PRODUCTIONS ANIMALES/BOVINS

Auteur(s) : Stéphane Mille*, Jacques Capdeville Jean-Yves Blanchin**, Serge Trouillet***

Fonctions :
*Institut de l’élevage. Article tiré de la conférence présentée lors du Sommet de l’élevage à Clermont-Cournon, en octobre 2013.
**Institut de l’élevage. Article tiré de la conférence présentée lors du Sommet de l’élevage à Clermont-Cournon, en octobre 2013.

Tout projet de construction d’un bâtiment d’élevage nécessite d’avoir une vision claire de ce qui en est attendu. Au regard de l’investissement qu’il requiert, un accompagnement par des conseillers en bâtiments d’élevage est recommandé par l’Institut de l’élevage.

Michel Joly, membre du bureau de la Fédération nationale bovine (FNB), est avant tout éleveur et fier de l’être : « L’élevage ne se fait pas sans passion. Le bâtiment d’élevage est un peu la seconde maison de l’éleveur. C’est un élément de cœur. Hélas, il coûte cher; il pèse lourd sur nos annuités. Même avec les aides annoncées par le président de la République, il doit être économe à tout point de vue. » Économe dans sa fonctionnalité au quotidien, dans sa consommation d’énergie, pour le travail de l’éleveur ; tout cela au service du bien-être de l’animal, source de productivité pour l’exploitation. L’édification d’un bâtiment bovin ne peut, en conséquence, se concevoir aujourd’hui sans une approche globale du projet. L’écoconstruction est une réponse à cette démarche, la charte “Écobel”, l’outil qui permet de la conduire.

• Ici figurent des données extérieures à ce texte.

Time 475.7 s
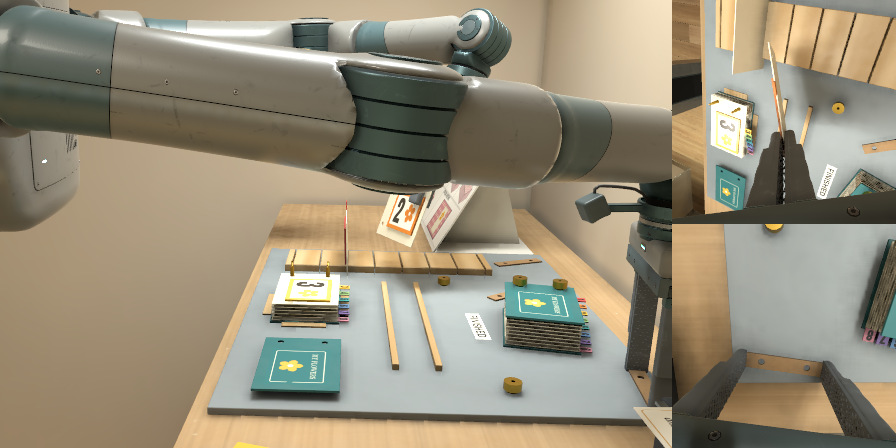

À travers plusieurs grilles, cette charte propose de valoriser chacun des choix techniques : l’insertion dans le site; les matériaux, les procédés, les ressources et les nuisances de construction; l’énergie, l’eau et les déchets d’activité ; enfin, le confort et la santé de l’éleveur et des animaux. « Elle permet d’accompagner les éleveurs dans leur réflexion. Leur rôle est prédominant tout au long du projet, dont la réalisation peut s’étaler sur plus de deux ans. En général, les chartes de qualité environnementale appliquées pour la construction hors secteur agricole mettent l’homme au centre de leur dispositif. Nous sommes ici dans une logique où l’éleveur et les animaux sont au cœur de la démarche », souligne Jean-Yves Blanchin, de l’Institut de l’élevage.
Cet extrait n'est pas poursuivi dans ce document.